宮城丸で石巻へ(1)



 船に着くと、生徒はよく分からないが、指導教員は歓迎してくれた。夕食も残しておいてくれていた。O君がインスタント味噌汁を作ってくれた。

 ひとしきり実習中の話を聞いた後、シャワーを浴びて寝た。部屋は、気仙沼向洋高校専攻科の生徒が下船したために空室となった二人部屋である。ライフジャケットを枕に、持参したシュラフカバーに潜り込む。発電エンジンの音と振動がなかなか激しい。船が洋上を走っていて、適度に揺れていれば気にならないのかも知れないが、停泊中だとひどく気になる。その上、エアコンが強烈に効いている。困ったことに、部屋毎に調節できない。ただの布に過ぎないシュラフカバーだけでは、寒くて仕方がない。ついに、荷物の底からツェルト(山で緊急時に使う簡易テント)を取り出した。5時半起床ですよ、と言われていたが、目覚ましを持っておらず、我がクラスの担任に起こしてくれるよう頼んではおいたものの、起きるのに人の手を借りるのも申し訳ないなぁ、などと思いながら、眠れない夜を過ごしていたところ、ざわざわと物音が聞こえ始め、時計を見ると既に5時15分になっていた。

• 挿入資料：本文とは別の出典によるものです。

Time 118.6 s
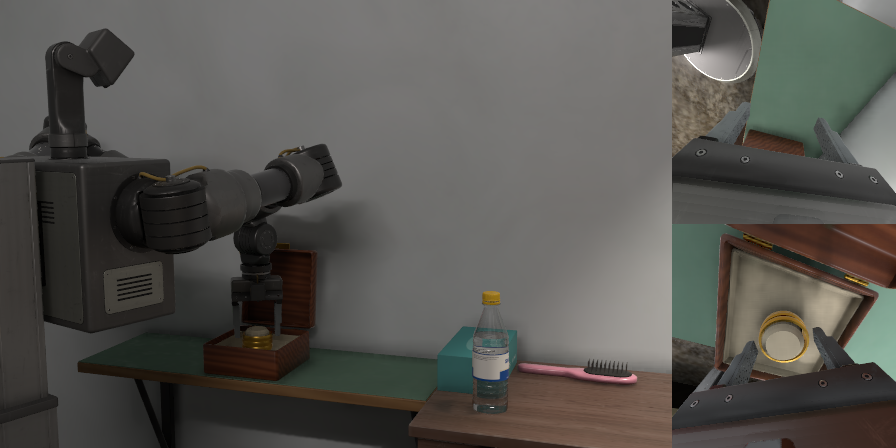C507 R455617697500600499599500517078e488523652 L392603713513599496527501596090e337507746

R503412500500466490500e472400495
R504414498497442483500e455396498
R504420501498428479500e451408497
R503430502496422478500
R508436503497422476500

 6時から朝食。驚くほど短時間で終了。生徒は7時に甲板集合とのことだったが、私はメインエンジンの始動が見たかったので、6:50にエンジンルームに下りた。2人の機関士と5人の宮水専攻科生が作業に当たる。何をやっているのかはよく分からなかったが、いくつかの手順を踏んでエンジンは気持ちよく動き始めた。発電エンジンだけでもうるさいので、メインエンジンが動いたらどれほどの音になるのだろう、と相当な覚悟をしながら身構えていたが、メインエンジンの音は発電エンジンの音よりもずっと静かで、エンジンルーム内の音が大きくなったような気さえしなかった。

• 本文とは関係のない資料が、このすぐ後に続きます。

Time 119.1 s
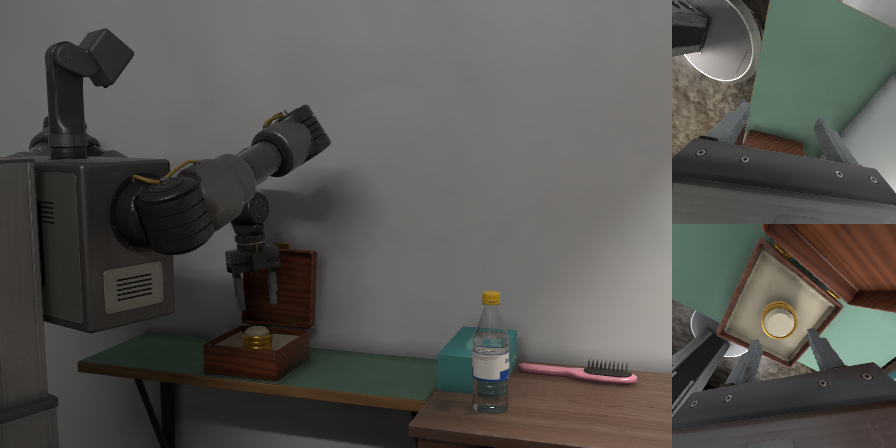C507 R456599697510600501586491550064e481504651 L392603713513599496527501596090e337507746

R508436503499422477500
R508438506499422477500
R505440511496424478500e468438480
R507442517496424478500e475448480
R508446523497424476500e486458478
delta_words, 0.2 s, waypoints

 機関長からいろいろな話を聞きながらモニターを眺めていたりしていたが、ブリッジからクラッチを入れるよう電話があったので、いよいよ出港だとブリッジに駆け上がった。私がブリッジに着いて間もなく、船は静かに離岸した。出港は7:30。見送りに来てくれた気仙沼向洋高校の2人の先生と2人の生徒が岸壁で手を振っていた。

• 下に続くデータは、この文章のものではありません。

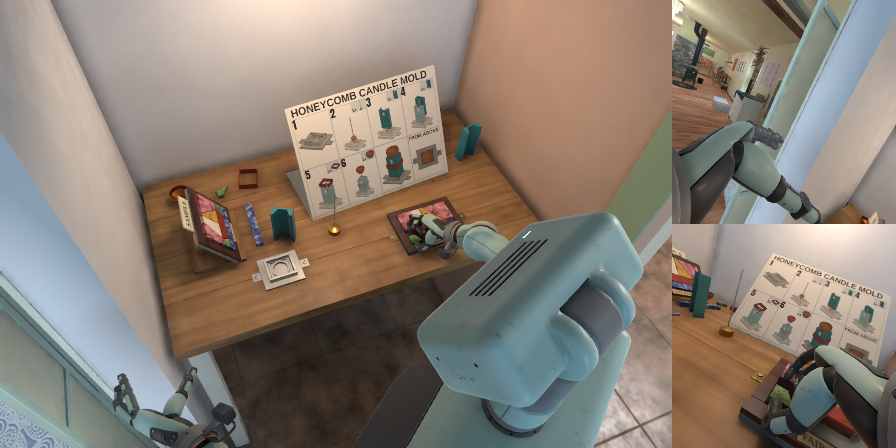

 ところで、私が今回、気仙沼から宮城丸に乗った理由として、もちろん、昨日書いたとおり、実習船の船内生活を垣間見てみたかったとか、宮城丸で少しまとまった距離を航海してみたかったというのは本心であるが、必ずしもそれが全てというわけではない。宮城丸であるかどうかにかかわらず、気仙沼石巻を船で移動するというのはなかなかできないことであり、なかなかできないことは体験として新鮮である。かつて、三陸沿岸に定期航路が発達していた時代の「歴史」を追体験してみたい、という思いもあった。

 例えば、高村光太郎が昭和6年(1931年)8月に三陸地方を旅行をした時、光太郎は女川〜気仙沼〜釜石〜宮古を船で北上している。もちろん定期船だ。三陸リアス式海岸に道路を通すのは容易でなく、おそらく当時は、少なくとも長距離の場合、バスよりも船の方が移動手段としては一般的だったのではないかと思う。光太郎はその時の日記的な紀行文を、旅行から2ヶ月後に『時事新報』という新聞に発表しているが、それによれば、女川で15時の船に乗り、気仙沼に着いたのは19時半だ。途中はどこにも寄港していない。今回の宮城丸は、光太郎とは逆の南下ルートではあるが、そんな昔の三陸の旅に思いを馳せてみる絶好の機会でもあったのだ。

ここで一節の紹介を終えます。